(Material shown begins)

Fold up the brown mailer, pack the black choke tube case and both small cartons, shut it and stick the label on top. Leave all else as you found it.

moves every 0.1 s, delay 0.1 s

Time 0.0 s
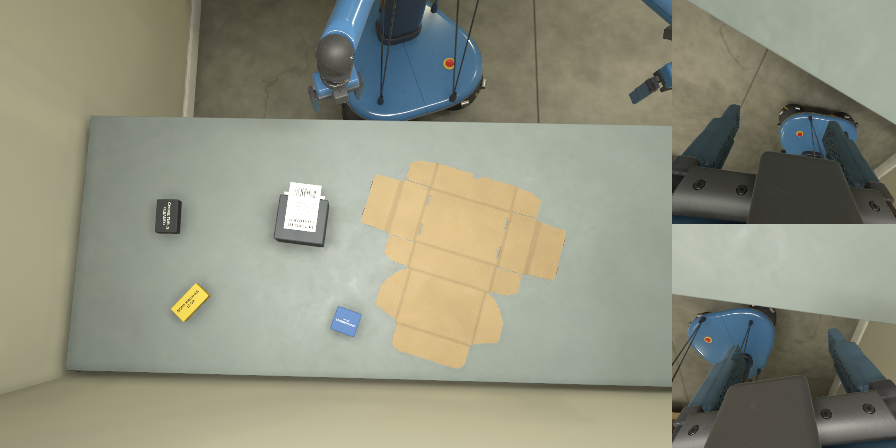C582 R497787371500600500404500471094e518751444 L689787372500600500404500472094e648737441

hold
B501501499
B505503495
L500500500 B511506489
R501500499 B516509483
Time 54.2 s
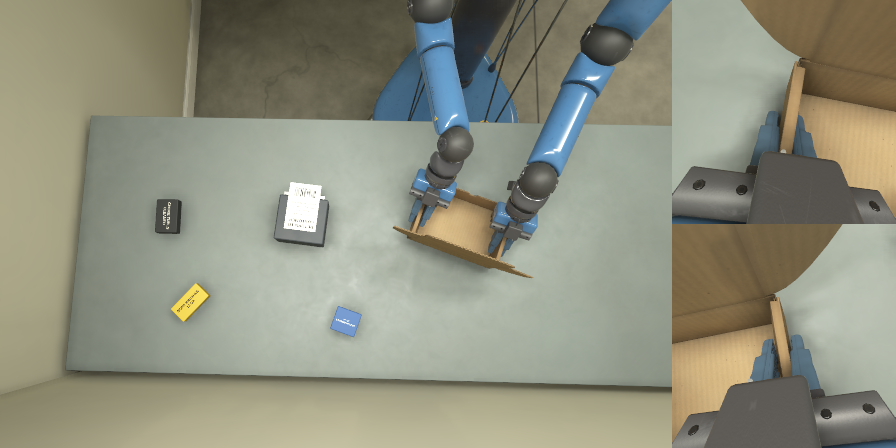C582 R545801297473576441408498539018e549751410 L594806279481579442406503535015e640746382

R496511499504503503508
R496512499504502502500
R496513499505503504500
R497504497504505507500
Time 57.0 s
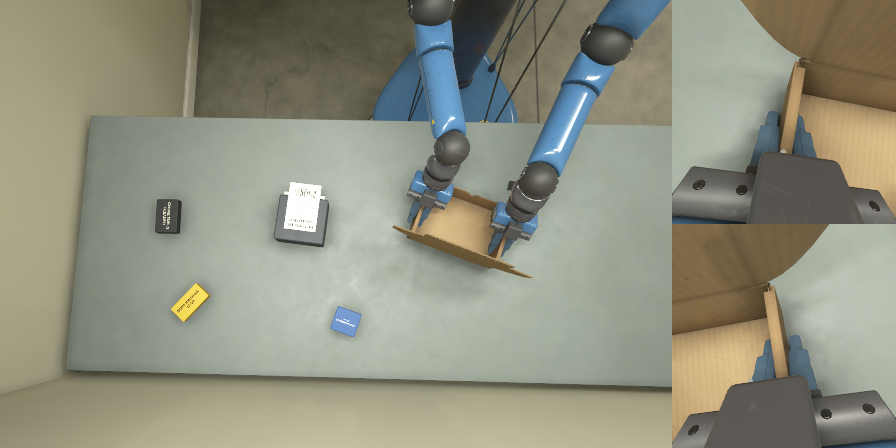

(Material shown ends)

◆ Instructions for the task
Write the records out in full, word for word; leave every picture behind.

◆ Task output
Fold up the brown mailer, pack the black choke tube case and both small cartons, shut it and stick the label on top. Leave all else as you found it.

moves every 0.1 s, delay 0.1 s

Time 0.0 s
C582 R497787371500600500404500471094e518751444 L689787372500600500404500472094e648737441

hold
B501501499
B505503495
L500500500 B511506489
R501500499 B516509483
Time 54.2 s
C582 R545801297473576441408498539018e549751410 L594806279481579442406503535015e640746382

R496511499504503503508
R496512499504502502500
R496513499505503504500
R497504497504505507500
Time 57.0 s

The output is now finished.